1. A high-frequency welding equipment for H-shaped steel structures, characterized in that, It includes a protective plate (101), the bottom of which is fixedly connected to a support leg (102), and the top of which is provided with a steel plate (104). A fixing device (2) is provided on the top of the protective plate (101). The fixing device (2) includes an electric telescopic rod (201). The electric telescopic rod (201) is fixedly connected to the bottom of the protective plate (101). A fixing plate (202) is fixedly connected to the telescopic end of the electric telescopic rod (201). A positioning plate (203) is fixedly connected to the side of the fixing plate (202). A support plate (204) is fixedly connected to the bottom of the protective plate (101). A rotating rod (208) passes through the side of the support plate (204). A fixed block (205) is rotatably connected to the circumferential surface of the rotating rod (208). A sliding groove (206) is provided on the side of the fixed block (205). A fixed rod (207) is fixedly connected to the side of the positioning plate (203). A connecting rod (209) is fixedly connected to the bottom of the fixed block (205). A positioning rod (210) is fixedly connected to the side of the connecting rod (209). A support rod (211) is fixedly connected to the side of the protective plate (101). An installation plate (212) is fixedly connected to the bottom of the protective plate (101).
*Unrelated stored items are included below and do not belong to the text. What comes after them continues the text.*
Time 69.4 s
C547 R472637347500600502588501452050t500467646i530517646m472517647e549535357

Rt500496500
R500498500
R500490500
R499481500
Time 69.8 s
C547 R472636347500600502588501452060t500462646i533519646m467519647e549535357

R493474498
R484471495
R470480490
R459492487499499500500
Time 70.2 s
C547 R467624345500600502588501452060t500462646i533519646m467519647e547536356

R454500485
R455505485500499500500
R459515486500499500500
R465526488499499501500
2. The high-frequency welding equipment for H-shaped steel structures according to claim 1, characterized in that, The number of the support rods (211) is set to two, and they are symmetrical to each other along the vertical central axis of the protective plate (101).

3. The high-frequency welding equipment for H-shaped steel structures according to claim 2, characterized in that, The circumferential surface of the fixing rod (207) is in contact with the inner wall of the slide groove (206), and the number of the positioning plates (203) is set to two, and they are symmetrical to each other along the vertical central axis of the fixing plate (202).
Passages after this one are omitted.